2. Air Supply System: Provides the necessary oxygen to maintain the combustion process.
3. Ash Removal System: Collects and removes the ash residue left after incineration.
4. Emission Control System: Reduces pollutants and harmful emissions released during the incineration process to minimize environmental impact.
5. Waste Feed System: Manages the feeding of waste into the combustion chamber, ensuring a steady and controlled process.
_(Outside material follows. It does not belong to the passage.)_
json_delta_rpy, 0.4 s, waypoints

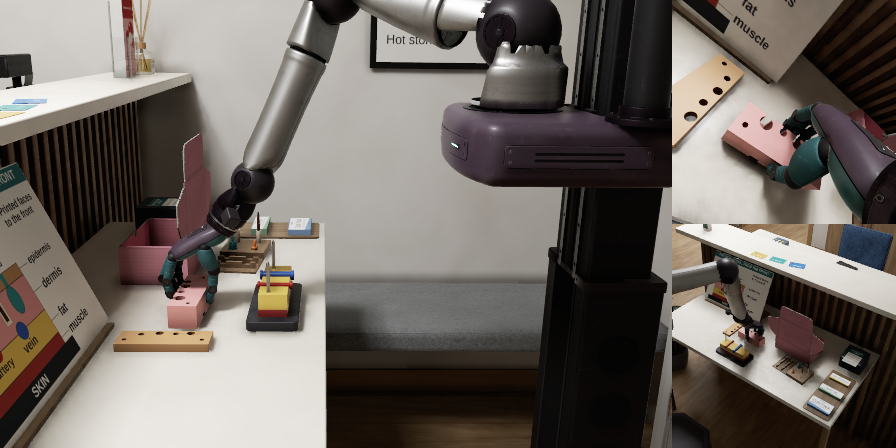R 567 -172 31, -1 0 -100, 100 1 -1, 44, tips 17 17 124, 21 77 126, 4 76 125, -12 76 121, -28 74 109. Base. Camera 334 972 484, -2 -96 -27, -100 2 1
These incinerators help reduce the volume of waste and prevent environmental pollution. They are particularly beneficial in rural areas where waste management infrastructure is limited and not much waste is generated.

Description of the environment / site characterization.

 

The project will follow the national environmental legislation to guide activity implementation, this includes laws on forestry, water management, plant protection, public health and hygiene, agrarian reform, land ownership, disaster management, waste management, protected areas, biodiversity conservation and sustainable agricultural practices.

 

The environmental conditions of the project location in Zimbabwe are vulnerable to climate change impacts such as droughts, erratic rainfall, and water scarcity. In Zimbabwe, the project is implemented in Mberengwa District in the Midlands province, a semi-arid area with annual precipitation between 450 mm and 650 mm. The district frequently faces seasonal droughts and severe dry spells, affecting both water availability and agricultural activities. The predominant sandy loam soils support livestock and drought-resistant crops, though illegal mining activities have exacerbated land degradation and water contamination, particularly around critical water sources like rivers and boreholes. The water scarcity challenge is compounded by the long distances that communities must travel to access reliable water sources.

 

To ensure that the project activities do not adversely affect the environment, the project teams will use the Nexus Environmental Assessment Tool (NEAT+). This tool will help identify environmental risks and guide the formulation of mitigation plans based on baseline data collection and community consultation.